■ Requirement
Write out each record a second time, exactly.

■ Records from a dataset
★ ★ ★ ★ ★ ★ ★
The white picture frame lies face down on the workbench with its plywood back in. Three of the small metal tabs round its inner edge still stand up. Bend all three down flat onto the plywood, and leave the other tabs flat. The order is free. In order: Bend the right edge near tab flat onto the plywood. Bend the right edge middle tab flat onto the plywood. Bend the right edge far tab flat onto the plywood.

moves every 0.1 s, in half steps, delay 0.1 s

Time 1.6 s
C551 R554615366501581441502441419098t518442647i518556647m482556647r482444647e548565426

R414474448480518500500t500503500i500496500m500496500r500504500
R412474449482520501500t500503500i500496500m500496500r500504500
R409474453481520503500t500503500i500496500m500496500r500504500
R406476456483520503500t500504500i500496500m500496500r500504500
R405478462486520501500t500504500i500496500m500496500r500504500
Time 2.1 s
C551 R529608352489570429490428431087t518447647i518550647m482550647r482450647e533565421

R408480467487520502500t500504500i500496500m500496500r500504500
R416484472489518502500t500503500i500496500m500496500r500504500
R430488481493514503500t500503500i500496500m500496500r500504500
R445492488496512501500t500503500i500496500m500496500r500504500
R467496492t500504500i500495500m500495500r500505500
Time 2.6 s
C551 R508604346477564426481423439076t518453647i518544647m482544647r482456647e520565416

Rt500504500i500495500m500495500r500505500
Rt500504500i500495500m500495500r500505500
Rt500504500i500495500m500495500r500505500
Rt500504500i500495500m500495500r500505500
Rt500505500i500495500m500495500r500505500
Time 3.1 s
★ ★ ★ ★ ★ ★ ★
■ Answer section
The white picture frame lies face down on the workbench with its plywood back in. Three of the small metal tabs round its inner edge still stand up. Bend all three down flat onto the plywood, and leave the other tabs flat. The order is free. In order: Bend the right edge near tab flat onto the plywood. Bend the right edge middle tab flat onto the plywood. Bend the right edge far tab flat onto the plywood.

moves every 0.1 s, in half steps, delay 0.1 s

Time 1.6 s
C551 R554615366501581441502441419098t518442647i518556647m482556647r482444647e548565426

R414474448480518500500t500503500i500496500m500496500r500504500
R412474449482520501500t500503500i500496500m500496500r500504500
R409474453481520503500t500503500i500496500m500496500r500504500
R406476456483520503500t500504500i500496500m500496500r500504500
R405478462486520501500t500504500i500496500m500496500r500504500
Time 2.1 s
C551 R529608352489570429490428431087t518447647i518550647m482550647r482450647e533565421

R408480467487520502500t500504500i500496500m500496500r500504500
R416484472489518502500t500503500i500496500m500496500r500504500
R430488481493514503500t500503500i500496500m500496500r500504500
R445492488496512501500t500503500i500496500m500496500r500504500
R467496492t500504500i500495500m500495500r500505500
Time 2.6 s
C551 R508604346477564426481423439076t518453647i518544647m482544647r482456647e520565416

Rt500504500i500495500m500495500r500505500
Rt500504500i500495500m500495500r500505500
Rt500504500i500495500m500495500r500505500
Rt500504500i500495500m500495500r500505500
Rt500505500i500495500m500495500r500505500
Time 3.1 s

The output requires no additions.